Key Track: "Puncture Wound"


22) Kathryn Calder- self titled

Ever since I heard the desolate icicle that was the Kathryn Calder penned Immaculate Machine palpitation "Statue" (off 2005's "Ones and Zeros"), I longed for more compositions in the same slivered vein from Kathryn. Ten years later, Calder has finally returned to the permafront-laden, disarmingly downcast conditions that spawned "Statue." "Beach" is topped with opaque spice, but is the most penetrable piece she has ever written. It is a song with a generous margin of space, setting the scene of a devoid beach. It carries the moody vibe of a blackout, stripping life down to its most essential, minimalist essence. In "Beach", there is no battery for the flashlight.  There is just unadorned naturalness, without the artifice. Even "Take a Little Time", the grooviest thing on the release, leaves its head bobbing movements for a cushy seated position during parts of its final third. "Blue Skies" is a comforting shoulder to lean on during the tumble, propping us up a pinch thanks to the wool-like, softhearted flush of her voice. "Song in Cm" is like the idealistic counselor that actually listens with empathy, instead of spatting unhelpful words like a one-way road. "Song in Cm" brings to mind a counselor that then starts bawling in unison with us so we know there is understanding in play, not just placating at work: that we are in this together. This album establishes that Calder's gift is making music that listens to us when we need to spill.
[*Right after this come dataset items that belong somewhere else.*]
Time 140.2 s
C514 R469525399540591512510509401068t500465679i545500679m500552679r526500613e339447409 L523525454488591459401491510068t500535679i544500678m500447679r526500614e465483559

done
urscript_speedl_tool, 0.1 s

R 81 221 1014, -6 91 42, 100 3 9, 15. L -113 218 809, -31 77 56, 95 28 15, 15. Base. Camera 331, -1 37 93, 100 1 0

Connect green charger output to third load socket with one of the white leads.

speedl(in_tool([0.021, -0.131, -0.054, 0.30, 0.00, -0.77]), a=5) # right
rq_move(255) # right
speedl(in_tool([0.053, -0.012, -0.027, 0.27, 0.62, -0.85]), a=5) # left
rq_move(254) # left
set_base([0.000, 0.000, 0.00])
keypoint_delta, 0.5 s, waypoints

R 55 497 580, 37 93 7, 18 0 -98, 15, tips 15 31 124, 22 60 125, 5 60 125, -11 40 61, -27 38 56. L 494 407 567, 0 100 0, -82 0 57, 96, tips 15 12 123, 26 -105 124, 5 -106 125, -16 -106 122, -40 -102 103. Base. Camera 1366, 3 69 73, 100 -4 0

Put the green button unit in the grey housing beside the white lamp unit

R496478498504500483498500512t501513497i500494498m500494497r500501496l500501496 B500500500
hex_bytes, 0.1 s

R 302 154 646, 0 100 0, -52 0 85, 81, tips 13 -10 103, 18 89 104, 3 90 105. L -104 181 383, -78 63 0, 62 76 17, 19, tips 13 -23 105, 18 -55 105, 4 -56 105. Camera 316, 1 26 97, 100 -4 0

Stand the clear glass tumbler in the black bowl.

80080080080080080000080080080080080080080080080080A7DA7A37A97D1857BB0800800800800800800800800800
Let her album be your sounding board.

Key Track:  "Beach"


21) Kris and Dee- A Great Long Game

Hearing Kris Abbott's guitar playing is like inhaling renewal. I feel exhilarated and free after listening to her guitar parts. Dee McNeil's spongy voice soaks up the guff inside your head, and helps you land back on even ground. Whether you need reassurance or a reality check, this album will set your mental capacities straight, and will be your heart's metronome. I spent the greater part of a day listening to "Trembling Aspen" on repeat, and that song was the elixir I needed to reacquaint myself with my bearings during a time when self-reinvention was necessary. "Pilot Light" is deep stuff, and Abbott's guitar solo offers some angularity, and backs up the grind of tough love being issued and received. "Cold Chisel" is that long awaited place where reality and dreams meet halfway. "A Great Long Game" is an album that asks the universe to be its pen pal, with self-betterment as the primary goal. It is a collection willing to intake and embrace the confusion of question marks, while determined to not call off the expedition for answers.

Key Track: "Pilot Light"


20) Evening Hymns- Quiet Energies

Earnestness and sensitivity are my favourite two trait in male vocalists. "House of Mirrors" is so open, so vulnerable. Sylvie Smith's harmonies add perfume to these songs. "Evil Forces" feels spiritual. It pushes me to run more determinedly, absolutely in my marathon of living. "Rescue Teams" is both troubled and attentive. These are songs that have no interest in caricatures, and photogenic editing. These are songs about not holding back, and displaying the concealed pockets of your being with pride.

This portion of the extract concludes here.